By David Hunter, CEO of Epic Web Studios and ASAPmaps in Erie, PA. He also co-founded dbaPlatform, a local SEO software.
Suppose you’ve just composed the most objectively useful, engaging and brilliant web content ever. Now suppose that content remained unseen and unheard of, never once appearing in search results. While that may seem unconscionable, it’s exactly why you cannot overlook website indexing.
Search engines like Google love delivering the good stuff just as much as you love discovering it, but they cannot serve users results that haven’t been indexed first. Search engines constantly add to their colossal libraries of indexed URLs by deploying scouts called “spiders,” or “web crawlers,” to find new content.
How Web Crawlers Index Content
Even for spiders, the web is a lot to navigate, so they rely on links to guide their way, pointing them from page to page. In particular, they’ve got their eyes on new URLs, sites that have undergone changes and dead links. As the web crawlers come across new or recently altered pages, they render it out much like a web browser would, seeing what you see.
However, whereas you might skim over the content quickly for the information you need, the crawlers are much more thorough. They scale the page up and down, creating an index entry for every unique word. Thus it’s possible that a single web page could be referenced in hundreds (if not thousands) of index entries!
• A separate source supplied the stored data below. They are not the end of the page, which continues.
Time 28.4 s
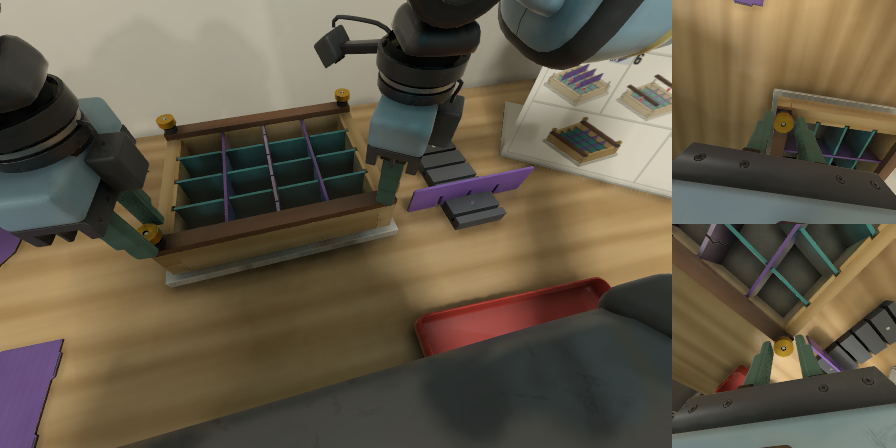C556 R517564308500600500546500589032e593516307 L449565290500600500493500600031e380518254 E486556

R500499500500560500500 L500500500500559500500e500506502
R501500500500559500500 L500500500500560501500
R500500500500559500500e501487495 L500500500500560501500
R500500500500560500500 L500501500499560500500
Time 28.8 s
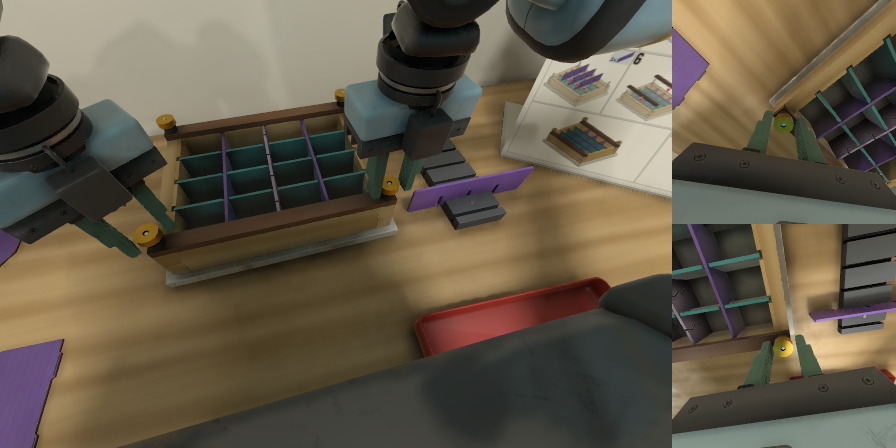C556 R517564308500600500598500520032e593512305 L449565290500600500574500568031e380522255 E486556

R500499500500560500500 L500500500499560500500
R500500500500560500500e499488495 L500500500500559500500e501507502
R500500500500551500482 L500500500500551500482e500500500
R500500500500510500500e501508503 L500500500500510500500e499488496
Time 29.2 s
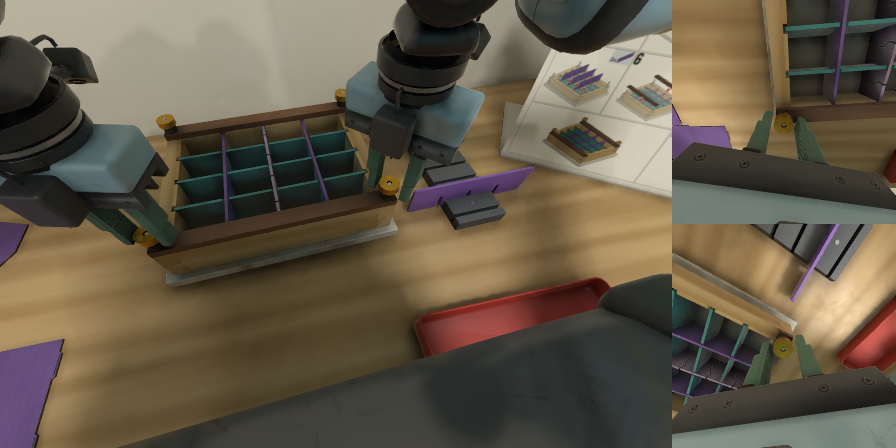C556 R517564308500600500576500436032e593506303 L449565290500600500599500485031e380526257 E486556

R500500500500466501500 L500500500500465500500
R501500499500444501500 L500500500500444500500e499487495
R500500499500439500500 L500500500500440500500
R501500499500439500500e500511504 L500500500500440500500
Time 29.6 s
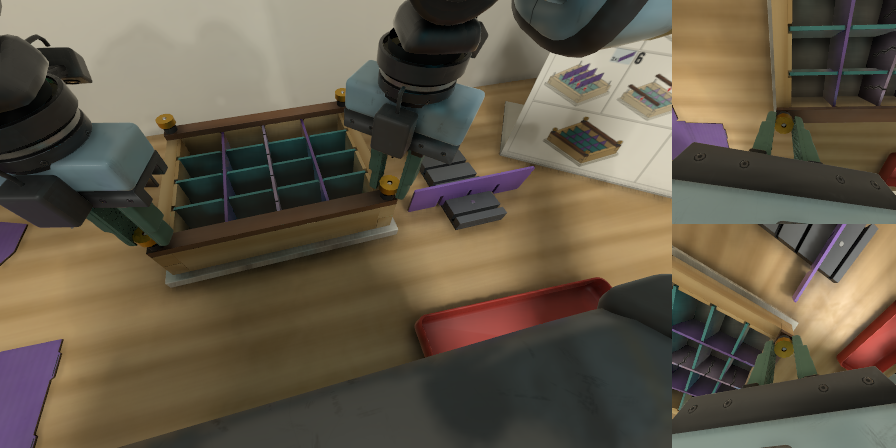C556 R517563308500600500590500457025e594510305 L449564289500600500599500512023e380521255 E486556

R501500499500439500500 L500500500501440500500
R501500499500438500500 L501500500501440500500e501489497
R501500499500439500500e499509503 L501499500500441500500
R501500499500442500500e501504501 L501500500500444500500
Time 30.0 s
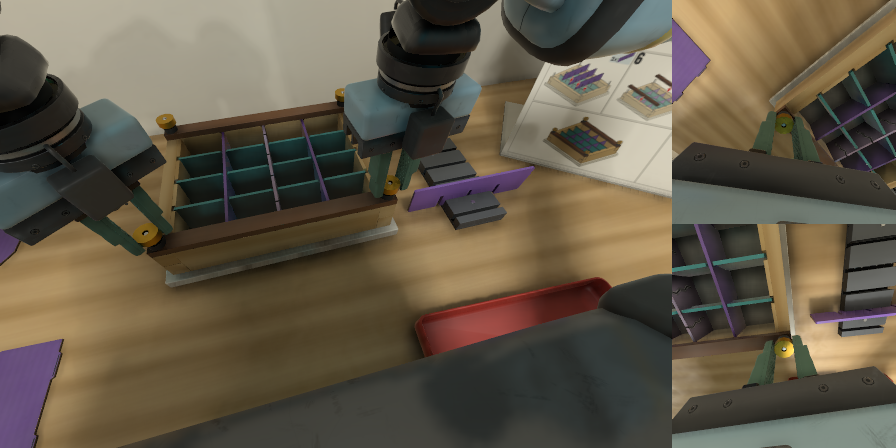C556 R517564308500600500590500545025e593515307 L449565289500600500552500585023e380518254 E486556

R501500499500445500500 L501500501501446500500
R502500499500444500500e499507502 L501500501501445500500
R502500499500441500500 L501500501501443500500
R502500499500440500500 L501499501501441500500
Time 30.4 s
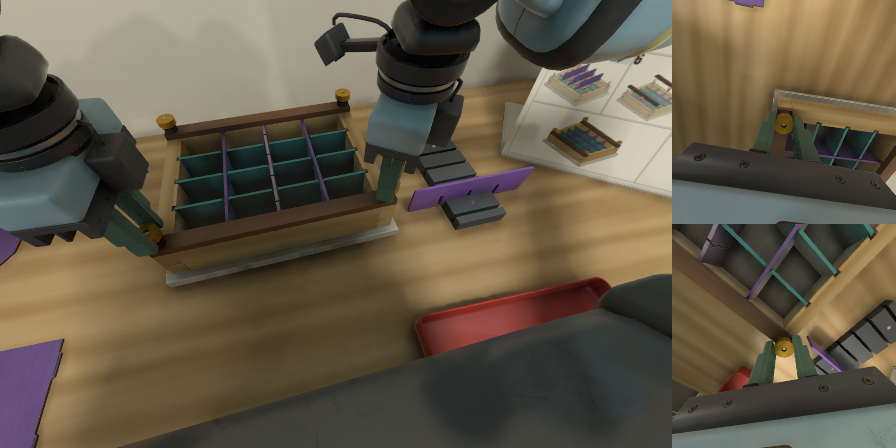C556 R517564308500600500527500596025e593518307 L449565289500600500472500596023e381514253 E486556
Getting To Know Your Crawlers
At any given time, there may be hundreds of different spiders crawling the internet, some good and some bad (e.g., those looking to scrape email directories or collect private information for spamming purposes). But there are a handful you want to be particularly aware of.
• Googlebot (Google)
• Bingbot (Bing)
• Slurp (Yahoo)
• Facebot (Facebook external links)
• Alexa crawler (aka ia_archiver, for Amazon’s Alexa)
Give Crawlers Guidelines With Robots.txt And Meta Directives
There may be situations where you do not want certain pages indexed, such as:
• Those that would not make quality landing pages from search (e.g., a “thank you” page for form submissions, a promo code reveal page)
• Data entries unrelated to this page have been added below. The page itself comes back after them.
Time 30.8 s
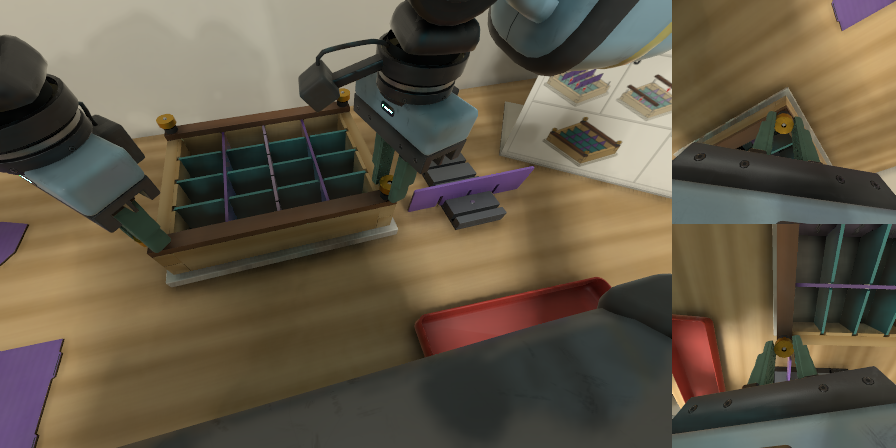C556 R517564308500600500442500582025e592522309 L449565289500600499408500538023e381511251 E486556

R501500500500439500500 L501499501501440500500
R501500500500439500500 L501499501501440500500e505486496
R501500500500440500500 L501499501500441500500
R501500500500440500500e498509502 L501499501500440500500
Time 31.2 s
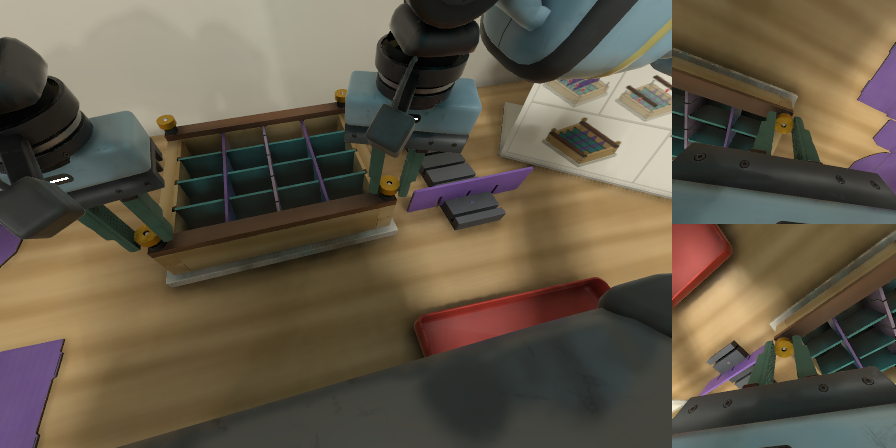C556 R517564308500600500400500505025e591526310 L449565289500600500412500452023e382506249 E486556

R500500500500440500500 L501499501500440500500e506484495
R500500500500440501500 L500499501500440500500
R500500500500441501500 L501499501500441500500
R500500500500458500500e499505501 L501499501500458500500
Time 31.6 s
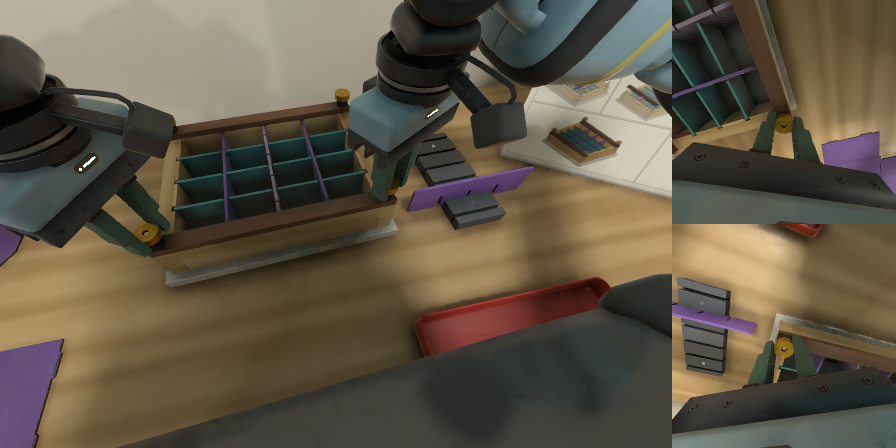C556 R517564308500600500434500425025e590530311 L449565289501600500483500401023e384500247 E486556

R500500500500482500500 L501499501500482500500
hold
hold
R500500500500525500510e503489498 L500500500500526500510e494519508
• Those intended for internal use only (testing or staging purposes)
• Those containing private or personal information
What’s more, Googlebot and other prominent spiders have crawl budgets built into their programming — they’ll only crawl so many URLs on your site before moving on (although it should be noted that crawl budgets are massive compared to what they once were).
So as a site administrator, not only do you want to lay down some rules, you also want to set some priorities (crawl budget optimization). There are two primary ways you can do this: robots.txt files and meta directives.
A robots.txt file tells web crawlers where they should and should not go on your website — although not all of them will listen. To access it, just add /robots.txt to the end of your URL (if nothing pops up, you don’t have one). The basic syntax of a robots.txt instruction is very simple:
1. User-agent: [insert name of the user-agent (i.e., the crawler/spider/bot you want to call out here — if you want to call out all of them, leave an asterisk *)]
2. Disallow: [insert the URL string you’d rather the crawler not visit — a standalone backslash can be used to tell certain spiders not to crawl your site at all]
“Disallow” is the most common instruction you’ll give in robots.txt, but you can also suggest a “Crawl-Delay” (number of milliseconds you want the crawler to wait before loading the specified URL), “Allow” an exception within a disallowed URL string (Googlebot only) or submit an XML “Sitemap” containing your website’s most crucial URLs — a key to crawl budget optimization.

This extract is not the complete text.